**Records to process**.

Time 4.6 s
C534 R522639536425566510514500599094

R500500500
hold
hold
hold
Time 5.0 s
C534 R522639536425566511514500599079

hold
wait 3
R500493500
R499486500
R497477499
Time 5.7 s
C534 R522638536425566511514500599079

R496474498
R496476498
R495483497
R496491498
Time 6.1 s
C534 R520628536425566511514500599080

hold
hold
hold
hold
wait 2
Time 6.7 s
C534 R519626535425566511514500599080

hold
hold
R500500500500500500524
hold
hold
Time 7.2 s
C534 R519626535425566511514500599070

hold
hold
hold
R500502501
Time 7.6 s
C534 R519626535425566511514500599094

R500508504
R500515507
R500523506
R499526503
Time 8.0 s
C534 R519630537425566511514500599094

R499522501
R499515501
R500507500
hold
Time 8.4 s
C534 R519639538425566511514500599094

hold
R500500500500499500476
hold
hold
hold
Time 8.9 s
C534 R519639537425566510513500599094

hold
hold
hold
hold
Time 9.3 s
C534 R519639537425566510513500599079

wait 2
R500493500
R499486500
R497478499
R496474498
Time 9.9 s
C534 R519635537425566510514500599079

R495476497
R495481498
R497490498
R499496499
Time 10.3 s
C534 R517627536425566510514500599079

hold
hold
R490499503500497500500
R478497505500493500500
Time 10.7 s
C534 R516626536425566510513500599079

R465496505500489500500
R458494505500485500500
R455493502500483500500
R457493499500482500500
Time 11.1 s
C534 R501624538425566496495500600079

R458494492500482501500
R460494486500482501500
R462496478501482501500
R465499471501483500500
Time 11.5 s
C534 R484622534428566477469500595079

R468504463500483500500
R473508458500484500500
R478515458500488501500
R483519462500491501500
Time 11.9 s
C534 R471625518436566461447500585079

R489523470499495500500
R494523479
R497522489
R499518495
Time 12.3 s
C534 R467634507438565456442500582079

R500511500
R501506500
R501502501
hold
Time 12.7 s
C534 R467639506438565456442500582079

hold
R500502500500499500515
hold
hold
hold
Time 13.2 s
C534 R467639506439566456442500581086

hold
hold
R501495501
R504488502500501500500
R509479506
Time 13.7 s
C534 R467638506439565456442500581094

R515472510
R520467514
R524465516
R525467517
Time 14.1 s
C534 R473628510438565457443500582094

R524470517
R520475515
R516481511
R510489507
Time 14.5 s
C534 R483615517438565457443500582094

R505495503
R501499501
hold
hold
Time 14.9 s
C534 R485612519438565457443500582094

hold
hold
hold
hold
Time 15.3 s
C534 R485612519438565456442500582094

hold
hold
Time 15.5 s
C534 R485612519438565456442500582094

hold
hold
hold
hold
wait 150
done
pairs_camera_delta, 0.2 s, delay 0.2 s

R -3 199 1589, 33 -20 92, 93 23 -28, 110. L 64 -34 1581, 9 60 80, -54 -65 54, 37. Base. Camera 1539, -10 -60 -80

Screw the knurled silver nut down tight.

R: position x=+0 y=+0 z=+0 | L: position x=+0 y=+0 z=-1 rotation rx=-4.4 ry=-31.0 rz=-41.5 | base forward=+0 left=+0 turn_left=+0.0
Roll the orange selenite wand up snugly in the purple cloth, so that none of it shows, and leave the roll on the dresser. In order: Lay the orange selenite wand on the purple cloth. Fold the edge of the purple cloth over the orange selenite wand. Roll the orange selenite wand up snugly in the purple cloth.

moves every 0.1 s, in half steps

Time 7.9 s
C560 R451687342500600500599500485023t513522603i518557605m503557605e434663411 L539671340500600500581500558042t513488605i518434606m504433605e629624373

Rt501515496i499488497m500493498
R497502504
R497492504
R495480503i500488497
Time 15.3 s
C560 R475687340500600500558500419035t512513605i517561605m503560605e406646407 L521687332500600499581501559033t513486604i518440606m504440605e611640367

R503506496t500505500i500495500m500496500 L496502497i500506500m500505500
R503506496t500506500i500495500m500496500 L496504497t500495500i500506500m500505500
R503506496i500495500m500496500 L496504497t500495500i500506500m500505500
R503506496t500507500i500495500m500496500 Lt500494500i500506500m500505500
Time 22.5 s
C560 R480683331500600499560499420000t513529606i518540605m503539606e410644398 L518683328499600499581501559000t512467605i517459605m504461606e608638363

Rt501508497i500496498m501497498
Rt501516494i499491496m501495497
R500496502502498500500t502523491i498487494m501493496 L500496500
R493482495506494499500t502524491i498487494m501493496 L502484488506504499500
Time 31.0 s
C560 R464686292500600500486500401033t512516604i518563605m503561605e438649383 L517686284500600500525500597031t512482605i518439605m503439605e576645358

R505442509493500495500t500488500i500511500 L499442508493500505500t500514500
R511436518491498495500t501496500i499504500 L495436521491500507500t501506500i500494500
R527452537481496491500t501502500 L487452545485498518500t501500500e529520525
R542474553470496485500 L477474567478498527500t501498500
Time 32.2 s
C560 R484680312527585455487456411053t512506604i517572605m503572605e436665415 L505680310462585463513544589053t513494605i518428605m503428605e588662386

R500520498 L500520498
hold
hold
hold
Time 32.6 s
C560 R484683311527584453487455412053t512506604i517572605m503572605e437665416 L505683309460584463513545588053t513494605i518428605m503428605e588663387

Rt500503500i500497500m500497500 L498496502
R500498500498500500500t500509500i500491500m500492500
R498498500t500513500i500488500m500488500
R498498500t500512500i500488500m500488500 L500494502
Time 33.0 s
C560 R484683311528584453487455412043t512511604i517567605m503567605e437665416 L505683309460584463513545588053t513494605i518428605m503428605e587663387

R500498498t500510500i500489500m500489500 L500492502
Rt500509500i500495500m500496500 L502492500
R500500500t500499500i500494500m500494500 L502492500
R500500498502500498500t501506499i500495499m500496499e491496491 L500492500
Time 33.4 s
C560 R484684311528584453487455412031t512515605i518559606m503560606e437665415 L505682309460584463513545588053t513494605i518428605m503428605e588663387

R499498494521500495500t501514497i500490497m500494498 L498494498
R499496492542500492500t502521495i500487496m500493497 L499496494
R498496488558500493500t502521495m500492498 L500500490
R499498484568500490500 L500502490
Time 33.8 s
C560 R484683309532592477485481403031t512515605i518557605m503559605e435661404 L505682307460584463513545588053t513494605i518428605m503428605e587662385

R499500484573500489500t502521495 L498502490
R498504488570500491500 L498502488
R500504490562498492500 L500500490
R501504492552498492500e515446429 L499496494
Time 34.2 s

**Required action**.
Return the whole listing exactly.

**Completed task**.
Time 4.6 s
C534 R522639536425566510514500599094

R500500500
hold
hold
hold
Time 5.0 s
C534 R522639536425566511514500599079

hold
wait 3
R500493500
R499486500
R497477499
Time 5.7 s
C534 R522638536425566511514500599079

R496474498
R496476498
R495483497
R496491498
Time 6.1 s
C534 R520628536425566511514500599080

hold
hold
hold
hold
wait 2
Time 6.7 s
C534 R519626535425566511514500599080

hold
hold
R500500500500500500524
hold
hold
Time 7.2 s
C534 R519626535425566511514500599070

hold
hold
hold
R500502501
Time 7.6 s
C534 R519626535425566511514500599094

R500508504
R500515507
R500523506
R499526503
Time 8.0 s
C534 R519630537425566511514500599094

R499522501
R499515501
R500507500
hold
Time 8.4 s
C534 R519639538425566511514500599094

hold
R500500500500499500476
hold
hold
hold
Time 8.9 s
C534 R519639537425566510513500599094

hold
hold
hold
hold
Time 9.3 s
C534 R519639537425566510513500599079

wait 2
R500493500
R499486500
R497478499
R496474498
Time 9.9 s
C534 R519635537425566510514500599079

R495476497
R495481498
R497490498
R499496499
Time 10.3 s
C534 R517627536425566510514500599079

hold
hold
R490499503500497500500
R478497505500493500500
Time 10.7 s
C534 R516626536425566510513500599079

R465496505500489500500
R458494505500485500500
R455493502500483500500
R457493499500482500500
Time 11.1 s
C534 R501624538425566496495500600079

R458494492500482501500
R460494486500482501500
R462496478501482501500
R465499471501483500500
Time 11.5 s
C534 R484622534428566477469500595079

R468504463500483500500
R473508458500484500500
R478515458500488501500
R483519462500491501500
Time 11.9 s
C534 R471625518436566461447500585079

R489523470499495500500
R494523479
R497522489
R499518495
Time 12.3 s
C534 R467634507438565456442500582079

R500511500
R501506500
R501502501
hold
Time 12.7 s
C534 R467639506438565456442500582079

hold
R500502500500499500515
hold
hold
hold
Time 13.2 s
C534 R467639506439566456442500581086

hold
hold
R501495501
R504488502500501500500
R509479506
Time 13.7 s
C534 R467638506439565456442500581094

R515472510
R520467514
R524465516
R525467517
Time 14.1 s
C534 R473628510438565457443500582094

R524470517
R520475515
R516481511
R510489507
Time 14.5 s
C534 R483615517438565457443500582094

R505495503
R501499501
hold
hold
Time 14.9 s
C534 R485612519438565457443500582094

hold
hold
hold
hold
Time 15.3 s
C534 R485612519438565456442500582094

hold
hold
Time 15.5 s
C534 R485612519438565456442500582094

hold
hold
hold
hold
wait 150
done
pairs_camera_delta, 0.2 s, delay 0.2 s

R -3 199 1589, 33 -20 92, 93 23 -28, 110. L 64 -34 1581, 9 60 80, -54 -65 54, 37. Base. Camera 1539, -10 -60 -80

Screw the knurled silver nut down tight.

R: position x=+0 y=+0 z=+0 | L: position x=+0 y=+0 z=-1 rotation rx=-4.4 ry=-31.0 rz=-41.5 | base forward=+0 left=+0 turn_left=+0.0
Roll the orange selenite wand up snugly in the purple cloth, so that none of it shows, and leave the roll on the dresser. In order: Lay the orange selenite wand on the purple cloth. Fold the edge of the purple cloth over the orange selenite wand. Roll the orange selenite wand up snugly in the purple cloth.

moves every 0.1 s, in half steps

Time 7.9 s
C560 R451687342500600500599500485023t513522603i518557605m503557605e434663411 L539671340500600500581500558042t513488605i518434606m504433605e629624373

Rt501515496i499488497m500493498
R497502504
R497492504
R495480503i500488497
Time 15.3 s
C560 R475687340500600500558500419035t512513605i517561605m503560605e406646407 L521687332500600499581501559033t513486604i518440606m504440605e611640367

R503506496t500505500i500495500m500496500 L496502497i500506500m500505500
R503506496t500506500i500495500m500496500 L496504497t500495500i500506500m500505500
R503506496i500495500m500496500 L496504497t500495500i500506500m500505500
R503506496t500507500i500495500m500496500 Lt500494500i500506500m500505500
Time 22.5 s
C560 R480683331500600499560499420000t513529606i518540605m503539606e410644398 L518683328499600499581501559000t512467605i517459605m504461606e608638363

Rt501508497i500496498m501497498
Rt501516494i499491496m501495497
R500496502502498500500t502523491i498487494m501493496 L500496500
R493482495506494499500t502524491i498487494m501493496 L502484488506504499500
Time 31.0 s
C560 R464686292500600500486500401033t512516604i518563605m503561605e438649383 L517686284500600500525500597031t512482605i518439605m503439605e576645358

R505442509493500495500t500488500i500511500 L499442508493500505500t500514500
R511436518491498495500t501496500i499504500 L495436521491500507500t501506500i500494500
R527452537481496491500t501502500 L487452545485498518500t501500500e529520525
R542474553470496485500 L477474567478498527500t501498500
Time 32.2 s
C560 R484680312527585455487456411053t512506604i517572605m503572605e436665415 L505680310462585463513544589053t513494605i518428605m503428605e588662386

R500520498 L500520498
hold
hold
hold
Time 32.6 s
C560 R484683311527584453487455412053t512506604i517572605m503572605e437665416 L505683309460584463513545588053t513494605i518428605m503428605e588663387

Rt500503500i500497500m500497500 L498496502
R500498500498500500500t500509500i500491500m500492500
R498498500t500513500i500488500m500488500
R498498500t500512500i500488500m500488500 L500494502
Time 33.0 s
C560 R484683311528584453487455412043t512511604i517567605m503567605e437665416 L505683309460584463513545588053t513494605i518428605m503428605e587663387

R500498498t500510500i500489500m500489500 L500492502
Rt500509500i500495500m500496500 L502492500
R500500500t500499500i500494500m500494500 L502492500
R500500498502500498500t501506499i500495499m500496499e491496491 L500492500
Time 33.4 s
C560 R484684311528584453487455412031t512515605i518559606m503560606e437665415 L505682309460584463513545588053t513494605i518428605m503428605e588663387

R499498494521500495500t501514497i500490497m500494498 L498494498
R499496492542500492500t502521495i500487496m500493497 L499496494
R498496488558500493500t502521495m500492498 L500500490
R499498484568500490500 L500502490
Time 33.8 s
C560 R484683309532592477485481403031t512515605i518557605m503559605e435661404 L505682307460584463513545588053t513494605i518428605m503428605e587662385

R499500484573500489500t502521495 L498502490
R498504488570500491500 L498502488
R500504490562498492500 L500500490
R501504492552498492500e515446429 L499496494
Time 34.2 s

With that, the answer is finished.